Porque el lector quizá esperaba un thriller de tipo político, un meter la nariz en el escabroso y siniestro mundo de las redes terroristas de la yihad, y se encuentra, en cambio, un relato de tipo bucólico-campestre del tipo Herta Müller en En tierras bajas, que le descoloca

La vida antes de marzo arranca en una época futura, 2019, y el relato (que no la historia) transcurre a bordo de un modernísimo tren de alta velocidad que recorre, sin paradas, el trayecto Bagdad-Lisboa-Bagdad. En ese contexto, se encuentran Ángel y Martín, dos hombres de origen común (Asturias) que traban contacto. Animados por la ingesta de innumerables botellas de vino (el lector acaba poco menos que borracho), se contarán mutuamente sus vidas. Al cabo de la conversación descubren un íntimo y fundamental vínculo: son hermanos. Martín cuenta su vida rural, las desavenencias con su padre (padre también de Ángel), sus escarceos amorosos de los que él era triste testigo y da detalles de la vida de campo, como los concursos de 'belleza' con vacas. También el trato con una comunidad musulmana, en la que Martín mete el hocico hasta el punto de enamorarse de Ásal, una guapa mora cuya relación será inviable.
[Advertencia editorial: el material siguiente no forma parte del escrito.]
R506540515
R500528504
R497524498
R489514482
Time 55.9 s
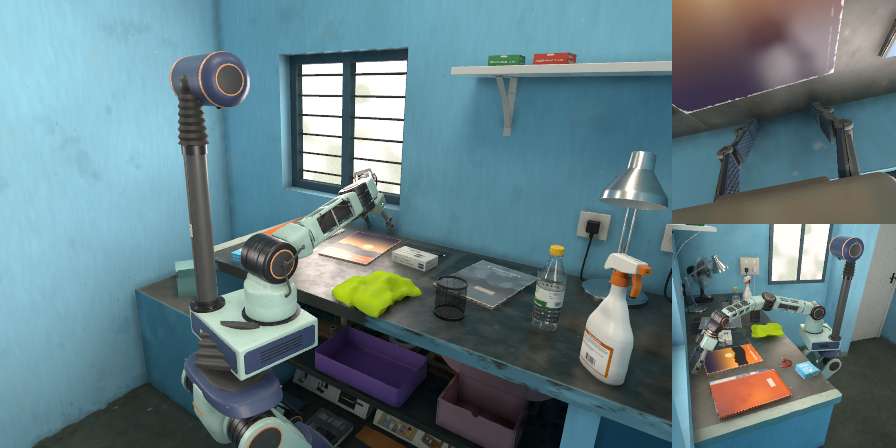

Ángel, en la segunda parte del libro, toma el relevo en este diálogo que no es sino la suma de dos monólogos y, con la enésima botella de vino en su poder, relata el periplo que le llevó a suministrar dinamita de la famosa Mina Conchita a unos islamistas entre los que se encuentra Serhane el Tunecino (nombre real del personaje retratado: uno de los 'cerebros' del atentado). Pero hasta entonces, Ángel se detiene en el relato pormenorizado de sus andanzas con Menéndez y Listerín, los líos con su padre, alias el Verraco, y sus cuitas y aventuras en la Asturias profunda cuyo, interés, al igual que las de Martín, muy difícilmente se contagia al lector.

Porque el lector quizá esperaba un thriller de tipo político, un meter la nariz en el escabroso y siniestro mundo de las redes terroristas de la yihad, y se encuentra, en cambio, un relato de tipo bucólico-campestre del tipo Herta Müller en En tierras bajas, que le descoloca. Y si en la Nobel Müller las evocaciones, si bien ásperas y excesivas, estáticas, eran de notable calidad literaria, no podemos decir lo mismo de la impronta de Gutiérrez Aragón. Primerizo en la novela, el cineasta se muestra algo cauto en el uso de los recursos literarios y la prosa se resiente. Una falta de consistencia, unas escenas que no acaban de empastar, una composición de cuadros que resultan lejanos, fríos, componen el tejido principal de esta novela que, por estas y otras razones, no llega al corazón del lector.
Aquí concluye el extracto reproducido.